KARUSSELL VON JESSE HAMM

Karussell 021: Zeichnen vs. Cartooning

Tukan beim Lesen eines Comics

Bei der Lektüre einer beliebigen Sammlung von einteiligen Cartoons, in der die Cartoons vom frühen 20. Die frühesten Cartoons sehen wie ernsthafte Illustrationen aus, mit umfangreichen linearen Schattierungen, detaillierten Hintergründen und realistischen Figuren. Im Laufe des Jahrhunderts werden die Cartoons jedoch immer einfacher, mit sehr wenigen Schraffuren oder Schattierungen, spärlichen Hintergründen und übertriebenen Figuren.

Dieser Trend zeigt eine Entwicklung von weniger effektiven Cartoons, die mit traditionellen Methoden gezeichnet wurden, zu effektiveren Cartoons, bei denen überflüssige Details weggelassen und wichtige erzählerische Elemente hervorgehoben wurden. In den vielen Jahrzehnten, seit Gag-Panels populär wurden, sind die Cartoonisten immer geschickter darin geworden, die Aufgabe des Zeichnens an die Aufgabe des Erzählens von Witzen anzupassen. Heute sieht man fast nie ein Gag-Panel, das in demselben detaillierten Stil gezeichnet ist wie eine realistische Illustration.

Die Zeichner von nicht-humoristischen Comics haben jedoch immer noch Schwierigkeiten, ihre erzählerischen Ziele mit ihrer Verpflichtung zum Realismus in Einklang zu bringen. Es ist zwar eine Sache, einen großnasigen Schiffbrüchigen auf einer Insel mit nur einem Baum zu zeichnen, um zu lachen, aber eine Geschichte über einen echten Schiffbrüchigen auf einer echten Insel würde wohl mehr Realismus erfordern.
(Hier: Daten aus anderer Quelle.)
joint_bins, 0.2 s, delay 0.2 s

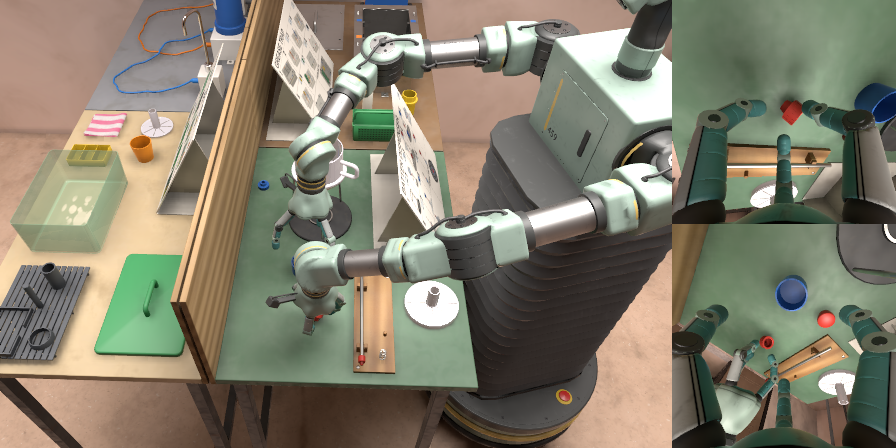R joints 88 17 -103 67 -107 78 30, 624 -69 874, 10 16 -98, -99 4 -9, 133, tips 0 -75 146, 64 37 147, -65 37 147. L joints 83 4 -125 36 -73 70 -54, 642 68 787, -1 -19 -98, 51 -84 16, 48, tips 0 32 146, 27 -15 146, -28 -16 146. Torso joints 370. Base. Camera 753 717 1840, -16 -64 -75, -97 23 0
Aber wie viel Realismus ist angemessen? Sollten nicht-humoristische Comics mit traditionellen, eigenständigen Zeichnungen identisch sein, oder erfordert das Medium Comic immer einen modifizierten Ansatz?

Selbst wenn ein Comic auf extremen Realismus abzielt, würde ich behaupten, dass er sich in gewisser Weise von eigenständigen Zeichnungen unterscheiden muss, um wirksam zu sein. Comic-Kunst sollte sich von traditioneller Kunst aus dem gleichen Grund unterscheiden, wie sich Treppen von Stühlen unterscheiden sollten: Traditionelle Zeichnungen sind darauf ausgelegt, den Blick des Lesers zu halten; Comics sind darauf ausgelegt, den Blick des Lesers fließend weiterzuleiten. Wenn Karikaturisten an Comics herangehen wie an eigenständige Kunst, werden ihre Comics gestelzt und stockend, was ein flüssiges Lesen verhindert. Das liegt daran, dass sie Techniken verwenden, die die Aufmerksamkeit der Leserinnen und Leser fesseln sollen, anstatt sie voranzutreiben.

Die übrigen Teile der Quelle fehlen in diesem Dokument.